You can’t see it here because of the above, but there are abstract id field definitions: IDField and AutoIDField. It’s the specific implementation of this schema where you specify the type of ID you want to use, e.g. IntField, BigIntField, UUIDField, etc.
Relationships are defined separately and used to link together entities.
Relationships can bestow meaning - the ContentCreator relationship just extends OneToMany, but adds meta-data from which we can infer things in our UI, authorization, etc.
Fields can be extended to provide meaning and to abstract implementations - for example the NameField extends TextField, but adds meta-data so we know it’s the name of this entity, and that it’s unique, so we can therefore have UI that uses that for links to this entity, or use it for a slug, etc.
Everything is a separately exported variable which can be imported into any project, extended, overridden, mixed in, etc.
When defining the relationship we sane defaults are used so we don’t need to explicitly define the entity fields we’re using to make the link, though we can if we want.
We don’t need to explicitly add both our entities and relationships to our schema (though we can) as we can infer the entities from the relationships.

There is another layer beyond this, which is where you define an Application which then lets you specify code generation components that to do all the busy work for you, settings like the ID scheme you want to use, etc.

It’s early days, I’m still refining things, and there is a ton of work yet to do - but I am now using it in anger on commercial projects and it’s saving me time - generating types/interfaces/classes, database definitions, api’s, end points, ui components, etc.

But it’s less about this specific implementation and more about the core idea - can we maximise reuse and minimise what we need to define for a given solution?

There’s so many things that come off the back of it - so much config that isn’t reusable (e.g. docker compose files), so many things that can be automatically determined based on data (e.g. database optimisations), so many things that can be abstracted (e.g. deployment/scaling strategies).

So much busy work that needs to be eliminated, allowing us to give LLM’s a run for their money!

SebKra@feddit.de · 1 year ago

Building abstractions and tools to reduce busy-work has been the goal of computer science since the moment we created assembly.

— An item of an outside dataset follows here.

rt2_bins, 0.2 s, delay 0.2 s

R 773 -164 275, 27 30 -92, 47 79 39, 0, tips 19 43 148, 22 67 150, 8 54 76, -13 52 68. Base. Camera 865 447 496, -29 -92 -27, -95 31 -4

The difficulty lies in finding methods that provide enough value for enough use-cases to outweigh the cost of learning, documenting, and maintaining them. Finding a solution that works for your narrow use-case is easy - every overly eager junior has done it. However, building solutions that truly advance CS takes time, effort, and many, many failures. I don’t mean to discourage you, but always be aware of the cost of your abstraction. Sometimes, the busy work is actually better.